DataVis

Author

Daniel Capistrano

Here is a collection of some artifacts produced during my time thinking about and tinkering with data visualisations. The inspiration comes from my admiration for artists linked to Latin American geometric abstraction, especially Joaquín Torres García, Lygia Clark and Loló Soldevilla.

Co-laborators

Almost all my publications (reports, chapters, journal articles) result from collaborations with dear colleagues. These two plots provide a visual representation of the duration and diversity of this co-laboured trajectory.

Composição

  1. First, we import the dataset that contains basically the surnames of my colleagues, their country of origin and preferred pronoun, as well as the year we started working together.

  2. Using the package imgpalr, we create an object with the HEX code for colours that are present in random points of Lygia Clark’s painting “Composição (1953)”.

  3. Finally, we generate one rectangle for each colleague with the side proportional to the time since we met. Colours represent the combination of pronoun and country of origin.

Code
library(tidyverse)
library(ggpubr)
library(imgpalr)

# 1) Importing the dataset  and transforming variables ########################

# Reading the dataset
df <- read_csv("./data/colleagues.csv")

# Getting current year
this_year <- as.numeric(format(Sys.Date(), "%Y"))

# Size of the block is equal to the number of years since year met
df$size <- (this_year - df$year_met)

# Creating group combining country and pronoum
df$group <- paste0(df$country, df$pronoum)

# Number of co-laborators
n_colab <- nrow(df)


# 2) Creating colour palette #####################################

# Seed for palette generation and coordinates
seed = 7
set.seed(seed)

# URL of the image of Lygia Clark's Composicao (1953)

img_url <- "https://portal.lygiaclark.org.br/public/upload/screen/2021-09-07/6b1143a6023bc122578da3423f4149cc[2100x2995].jpg"

# Generating one color for each row in the dataset
compo <- image_pal(img_url, n = nrow(df), type = "qual", seed = seed)


# 3) Generating the plot #####################################

# Adding empty columns for coordinates
df <- cbind(df, x1 = NA, x2 = NA, y1 = NA, y2 = NA)

# Loop to generate random coordinates that overlap slightly
for (i in sample(1:n_colab)){
  # Defining the starting point randomly
  df$x1[i] <- sample(1:n_colab)
  df$y1[i] <- sample(1:n_colab)
  
  # If pronoum == s then go right and up otherwise the opposite
  direction <- if_else(df$pronoum[i] == "s", 1, -1)
  height <- sample(c(0.1, 0.7, 1), 1)

  df$x2[i] <- df$x1[i] + direction * df$size[i]
  df$y2[i] <- df$y1[i] + direction * df$size[i] * height
}

plot_compo <- 
  ggplot(df,aes(xmin = x1, xmax = x2, ymin = y1, ymax = y2)) +
    geom_rect(aes(fill = group, alpha = 1 - size/max(size))) +
    scale_fill_manual(values = compo) +
    theme_void() +
    theme(legend.position = "none")

ggsave(plot_compo, filename = "./_img/composicao.png")

plot_compo

Composicao (1953) - Lygia Clark (Source: Associação Cultural Lygia Clark)

Composicao (1953) - Lygia Clark (Source: Associação Cultural Lygia Clark)

Timeline

The second plot follows the same idea of representing duration and diversity but takes a simpler approach of plotting the timeline as coloured line segments and then “bending” the plot with the function coord_plot().

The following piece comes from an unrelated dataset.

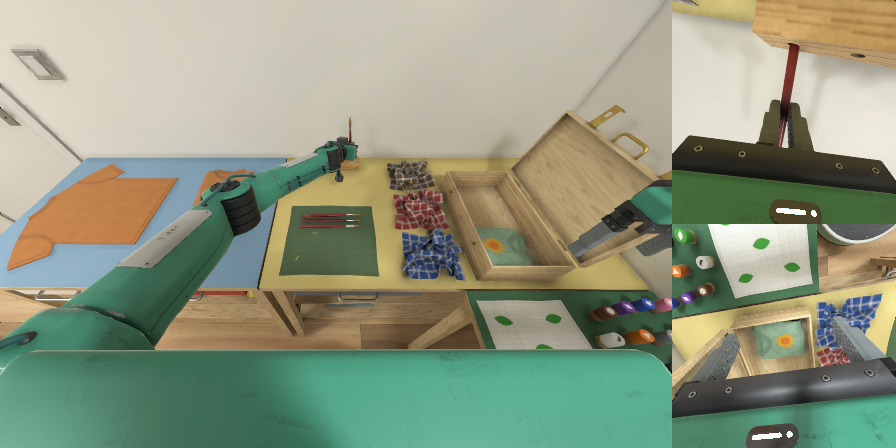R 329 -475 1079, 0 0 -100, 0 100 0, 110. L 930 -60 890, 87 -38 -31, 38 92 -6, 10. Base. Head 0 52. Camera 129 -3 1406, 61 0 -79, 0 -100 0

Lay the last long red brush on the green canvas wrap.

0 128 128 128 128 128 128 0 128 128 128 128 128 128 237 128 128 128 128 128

The composition below displays the same plot with different starting points.

Code
# Y random position for segments
df$pos <- sample(1:n_colab, n_colab)

# Generating the ggplot
plot <- 
  ggplot(df, aes(x = year_met, xend = this_year,
                  y = pos, yend = pos)) +
  geom_segment(aes(color = group), linewidth = 1.2) +
  scale_color_manual(values = compo) +
  theme_void() +
  xlim(1985, this_year) +
  theme(legend.position = "none",
        plot.background = element_rect(fill = "#F5F5DD", 
                          colour = "white", linewidth = 5),
        plot.margin = margin(20, 2, 1, 2)) 

plot_time <- 
  ggarrange(
    plot + coord_polar(start = 0.3),
    plot + coord_polar(start = 0.6),
    plot + coord_polar(start = 0.9),
    nrow = 1
  )

ggsave(plot_time, filename = "./_img/timeline.png")

plot_time

UIS map

In 2019, I worked in the elaboration of the SDG4 Data Digest published by the UNESCO Institute for Statistics (UIS). Considering the importance of having SDG4 data available for all countries, Sylvia Montoya and I decided to represent each country equally to display data availability in the publication.

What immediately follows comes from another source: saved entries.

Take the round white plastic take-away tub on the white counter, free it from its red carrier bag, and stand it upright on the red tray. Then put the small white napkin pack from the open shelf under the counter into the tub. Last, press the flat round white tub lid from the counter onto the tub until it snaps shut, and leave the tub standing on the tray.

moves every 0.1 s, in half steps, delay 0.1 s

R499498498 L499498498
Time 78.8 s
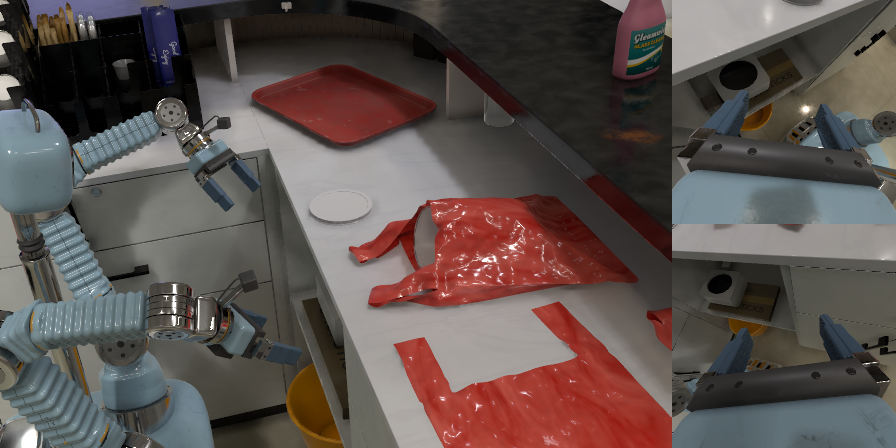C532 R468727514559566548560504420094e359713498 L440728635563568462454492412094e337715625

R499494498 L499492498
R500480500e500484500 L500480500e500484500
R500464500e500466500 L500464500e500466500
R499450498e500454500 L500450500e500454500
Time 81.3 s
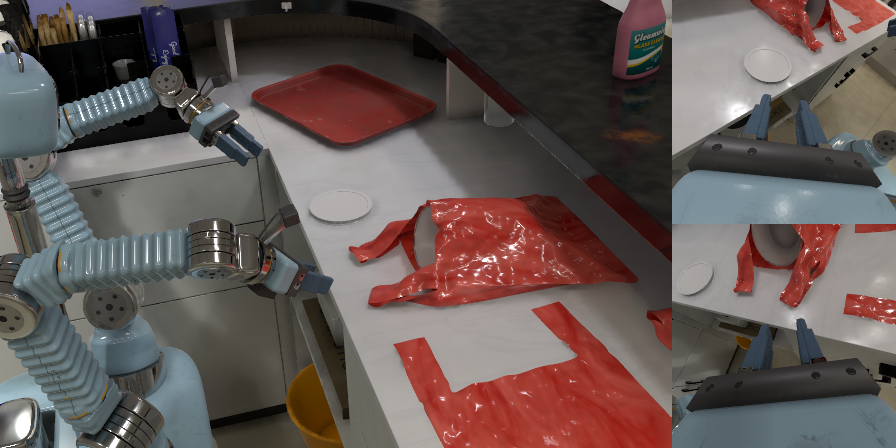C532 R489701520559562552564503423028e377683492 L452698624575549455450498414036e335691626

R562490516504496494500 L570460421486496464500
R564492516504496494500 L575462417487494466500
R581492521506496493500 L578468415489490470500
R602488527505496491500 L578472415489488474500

This visualisation is based on a modified version of the “World Tile Grid Map” developed by Jonathan Schwabish with contributions from Maarten Lambrechts.

The colours below represent each UIS region, and the squares were filled with colour only if the country had data available. For indicators with low coverage, most of the map was greyed out, like the map for the gender parity index of the indicator 4.1.1b, shown on the sidebar.

Code
#Required
library(tidyverse)
library(countrycode)

#Loading template map####

#World Tile Grid (WTG)
#Loading plot coord (source: "World Tile Grid Map" elaborated by Maarten Lambrechts)
#countries included manually: Palestine, Cook Islands, Andorra (UNESCO member states)
#countries removed manually: Antarctica, Kosovo, Greenland

tb_wtg <- read_csv("./data/uis_worldtilegrid.csv")
tb_wtg$alpha.2 <- as.character(tb_wtg$alpha.2)
tb_wtg$alpha.3 <- as.character(tb_wtg$alpha.3)

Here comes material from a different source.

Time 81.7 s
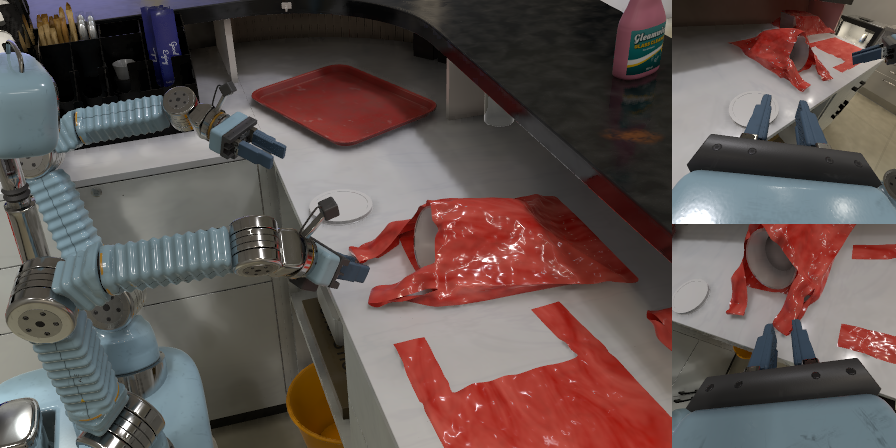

# Including UIS SDG regions
#Source https://unstats.un.org/sdgs/indicators/regional-groups/  Access 14/06/2019

regions <- read_csv("./data/uis_regions.csv")
regions$alpha.2 <- countrycode(regions$Country, "country.name", "iso2c", nomatch = NULL)
regions$alpha.3 <- countrycode(regions$Country, "country.name", "iso3c", nomatch = NULL)

#joining SDG regions and countries' coords
WTG <- tb_wtg %>% left_join(regions, by = "alpha.3")

#map with all countries
uis_map <- 
  WTG %>% 
    mutate(Region = case_when(Region == "Europe and Northern America" ~ "Europe and North America", 
                              TRUE ~ Region)) %>% 
    ggplot(aes(xmin = x, ymin = y, xmax = x + 1, ymax = y + 1, fill = as.factor(Region))) +
    geom_tile(aes(x= x, y = y), colour = "grey80") + 
    theme_minimal() +
    theme(panel.grid = element_blank(), axis.text = element_blank(), 
          axis.title = element_blank(), legend.position = "none") +
    geom_text(aes(x = x, y = y, label = alpha.2.y), color = "grey20", size = 3) +
    scale_y_reverse() +
    scale_fill_manual(values = c("#ff0000", "darkorange", "#ffef00", "#21a328", 
                                "#0072b8", "#7f6999", "#ee82ee", "grey80"), drop = FALSE,
                    name = "SDG Region") +
    coord_equal()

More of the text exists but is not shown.